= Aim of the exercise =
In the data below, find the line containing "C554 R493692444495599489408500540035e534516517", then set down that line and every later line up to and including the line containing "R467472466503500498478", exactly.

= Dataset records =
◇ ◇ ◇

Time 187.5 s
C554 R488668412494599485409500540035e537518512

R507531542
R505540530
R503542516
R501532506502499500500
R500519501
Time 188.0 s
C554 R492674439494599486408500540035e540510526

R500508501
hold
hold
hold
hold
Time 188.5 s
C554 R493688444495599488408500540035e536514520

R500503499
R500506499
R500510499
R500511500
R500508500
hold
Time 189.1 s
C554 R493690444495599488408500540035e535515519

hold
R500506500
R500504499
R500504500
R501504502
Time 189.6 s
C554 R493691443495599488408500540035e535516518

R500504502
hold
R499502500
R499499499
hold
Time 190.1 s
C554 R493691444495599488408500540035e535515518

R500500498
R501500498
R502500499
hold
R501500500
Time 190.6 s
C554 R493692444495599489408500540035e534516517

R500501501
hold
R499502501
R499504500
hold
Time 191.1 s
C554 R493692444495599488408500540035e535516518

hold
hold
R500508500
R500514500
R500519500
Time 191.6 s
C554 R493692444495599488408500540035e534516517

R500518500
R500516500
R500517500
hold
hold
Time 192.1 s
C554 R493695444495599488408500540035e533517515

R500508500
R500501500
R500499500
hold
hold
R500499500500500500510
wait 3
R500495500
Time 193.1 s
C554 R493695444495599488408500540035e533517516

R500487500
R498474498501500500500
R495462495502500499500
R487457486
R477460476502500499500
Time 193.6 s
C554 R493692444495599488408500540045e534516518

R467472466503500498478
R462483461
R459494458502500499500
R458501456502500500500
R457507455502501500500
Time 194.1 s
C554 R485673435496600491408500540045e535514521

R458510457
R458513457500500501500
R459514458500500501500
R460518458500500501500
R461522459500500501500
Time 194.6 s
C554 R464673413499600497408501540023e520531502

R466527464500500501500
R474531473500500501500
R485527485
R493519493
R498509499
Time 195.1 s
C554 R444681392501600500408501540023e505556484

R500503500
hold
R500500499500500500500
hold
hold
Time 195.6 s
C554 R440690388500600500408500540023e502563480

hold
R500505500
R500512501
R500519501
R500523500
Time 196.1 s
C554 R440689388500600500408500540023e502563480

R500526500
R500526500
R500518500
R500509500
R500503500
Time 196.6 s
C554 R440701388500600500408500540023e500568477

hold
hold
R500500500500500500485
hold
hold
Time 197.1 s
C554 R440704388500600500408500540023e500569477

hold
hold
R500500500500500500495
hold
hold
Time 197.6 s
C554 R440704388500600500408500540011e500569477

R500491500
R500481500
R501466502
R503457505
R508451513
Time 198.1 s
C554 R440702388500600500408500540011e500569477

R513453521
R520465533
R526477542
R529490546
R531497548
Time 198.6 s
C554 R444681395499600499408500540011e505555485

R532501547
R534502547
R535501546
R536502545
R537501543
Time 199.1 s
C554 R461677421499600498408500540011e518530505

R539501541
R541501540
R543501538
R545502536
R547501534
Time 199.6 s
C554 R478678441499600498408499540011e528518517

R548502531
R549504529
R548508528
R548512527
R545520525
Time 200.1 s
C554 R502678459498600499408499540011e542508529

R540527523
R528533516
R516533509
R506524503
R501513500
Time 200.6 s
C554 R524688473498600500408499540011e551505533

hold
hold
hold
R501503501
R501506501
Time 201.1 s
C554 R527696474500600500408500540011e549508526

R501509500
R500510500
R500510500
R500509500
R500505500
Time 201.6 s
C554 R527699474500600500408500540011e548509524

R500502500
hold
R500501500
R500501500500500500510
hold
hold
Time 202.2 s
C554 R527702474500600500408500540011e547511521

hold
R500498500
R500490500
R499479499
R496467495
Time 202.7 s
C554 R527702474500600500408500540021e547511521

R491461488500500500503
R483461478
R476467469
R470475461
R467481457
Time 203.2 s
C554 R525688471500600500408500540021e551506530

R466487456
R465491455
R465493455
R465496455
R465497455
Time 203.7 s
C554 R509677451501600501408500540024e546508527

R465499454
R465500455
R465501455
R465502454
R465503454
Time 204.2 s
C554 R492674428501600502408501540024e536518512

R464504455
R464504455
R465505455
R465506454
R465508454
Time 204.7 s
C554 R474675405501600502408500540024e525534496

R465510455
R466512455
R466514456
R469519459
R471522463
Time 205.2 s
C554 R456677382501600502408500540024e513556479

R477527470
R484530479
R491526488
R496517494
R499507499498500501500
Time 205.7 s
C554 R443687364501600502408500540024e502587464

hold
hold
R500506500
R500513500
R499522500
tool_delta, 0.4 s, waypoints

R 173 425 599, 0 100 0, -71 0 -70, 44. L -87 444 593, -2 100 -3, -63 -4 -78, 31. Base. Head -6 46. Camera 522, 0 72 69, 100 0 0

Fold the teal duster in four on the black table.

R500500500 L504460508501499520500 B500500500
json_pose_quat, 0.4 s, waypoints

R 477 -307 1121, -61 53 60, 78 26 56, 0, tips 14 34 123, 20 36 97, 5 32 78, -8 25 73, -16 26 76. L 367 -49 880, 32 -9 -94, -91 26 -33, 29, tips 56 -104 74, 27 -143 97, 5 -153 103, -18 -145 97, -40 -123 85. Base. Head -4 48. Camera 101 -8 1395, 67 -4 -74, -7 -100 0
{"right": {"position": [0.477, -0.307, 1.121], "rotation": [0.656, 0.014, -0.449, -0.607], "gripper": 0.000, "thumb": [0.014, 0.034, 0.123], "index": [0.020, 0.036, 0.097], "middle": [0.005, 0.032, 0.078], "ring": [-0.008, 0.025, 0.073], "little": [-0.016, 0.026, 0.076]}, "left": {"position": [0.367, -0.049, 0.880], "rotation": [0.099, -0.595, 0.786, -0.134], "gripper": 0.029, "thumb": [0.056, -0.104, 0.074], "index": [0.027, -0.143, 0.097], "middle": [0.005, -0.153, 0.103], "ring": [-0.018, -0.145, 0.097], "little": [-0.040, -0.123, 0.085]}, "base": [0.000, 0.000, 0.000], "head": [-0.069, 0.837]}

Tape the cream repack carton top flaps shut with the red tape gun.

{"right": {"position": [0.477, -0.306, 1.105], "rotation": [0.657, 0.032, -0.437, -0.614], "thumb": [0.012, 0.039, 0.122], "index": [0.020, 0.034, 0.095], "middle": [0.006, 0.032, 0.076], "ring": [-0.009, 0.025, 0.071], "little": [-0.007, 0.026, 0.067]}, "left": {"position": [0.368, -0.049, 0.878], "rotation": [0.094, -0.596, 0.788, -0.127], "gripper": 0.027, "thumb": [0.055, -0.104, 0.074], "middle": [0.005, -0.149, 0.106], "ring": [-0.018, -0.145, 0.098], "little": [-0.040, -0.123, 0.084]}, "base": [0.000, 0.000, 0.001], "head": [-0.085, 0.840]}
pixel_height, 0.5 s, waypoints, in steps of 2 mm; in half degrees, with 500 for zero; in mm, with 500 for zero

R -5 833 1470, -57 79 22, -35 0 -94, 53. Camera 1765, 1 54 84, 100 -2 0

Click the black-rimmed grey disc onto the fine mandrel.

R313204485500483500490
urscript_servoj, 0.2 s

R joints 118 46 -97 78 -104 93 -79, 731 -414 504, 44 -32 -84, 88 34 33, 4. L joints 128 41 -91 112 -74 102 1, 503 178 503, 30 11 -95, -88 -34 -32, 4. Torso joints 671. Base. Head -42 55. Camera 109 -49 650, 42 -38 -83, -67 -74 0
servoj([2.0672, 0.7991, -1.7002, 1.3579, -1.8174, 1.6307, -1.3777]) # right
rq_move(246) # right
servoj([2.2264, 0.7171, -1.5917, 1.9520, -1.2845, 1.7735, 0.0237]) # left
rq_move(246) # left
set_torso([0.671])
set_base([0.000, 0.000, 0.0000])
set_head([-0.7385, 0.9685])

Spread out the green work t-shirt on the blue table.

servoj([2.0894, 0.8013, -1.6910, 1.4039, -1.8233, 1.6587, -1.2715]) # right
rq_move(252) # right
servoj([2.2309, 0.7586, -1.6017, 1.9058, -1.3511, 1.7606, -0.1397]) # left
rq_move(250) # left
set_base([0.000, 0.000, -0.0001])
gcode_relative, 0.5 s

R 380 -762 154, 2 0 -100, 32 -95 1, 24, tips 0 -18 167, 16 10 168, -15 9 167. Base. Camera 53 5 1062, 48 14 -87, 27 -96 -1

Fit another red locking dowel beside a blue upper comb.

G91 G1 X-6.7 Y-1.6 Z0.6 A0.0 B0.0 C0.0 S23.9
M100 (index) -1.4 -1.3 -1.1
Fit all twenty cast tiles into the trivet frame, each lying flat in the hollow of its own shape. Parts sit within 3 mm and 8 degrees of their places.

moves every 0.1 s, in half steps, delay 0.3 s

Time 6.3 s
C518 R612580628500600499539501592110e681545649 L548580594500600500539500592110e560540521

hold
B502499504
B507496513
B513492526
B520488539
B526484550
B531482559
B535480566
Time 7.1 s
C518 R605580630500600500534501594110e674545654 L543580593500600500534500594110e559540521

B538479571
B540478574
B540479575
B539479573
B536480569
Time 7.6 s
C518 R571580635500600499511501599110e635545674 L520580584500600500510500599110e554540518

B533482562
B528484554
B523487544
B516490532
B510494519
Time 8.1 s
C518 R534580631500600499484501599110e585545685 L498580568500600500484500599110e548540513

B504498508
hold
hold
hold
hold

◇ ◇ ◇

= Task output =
C554 R493692444495599489408500540035e534516517

R500501501
hold
R499502501
R499504500
hold
Time 191.1 s
C554 R493692444495599488408500540035e535516518

hold
hold
R500508500
R500514500
R500519500
Time 191.6 s
C554 R493692444495599488408500540035e534516517

R500518500
R500516500
R500517500
hold
hold
Time 192.1 s
C554 R493695444495599488408500540035e533517515

R500508500
R500501500
R500499500
hold
hold
R500499500500500500510
wait 3
R500495500
Time 193.1 s
C554 R493695444495599488408500540035e533517516

R500487500
R498474498501500500500
R495462495502500499500
R487457486
R477460476502500499500
Time 193.6 s
C554 R493692444495599488408500540045e534516518

R467472466503500498478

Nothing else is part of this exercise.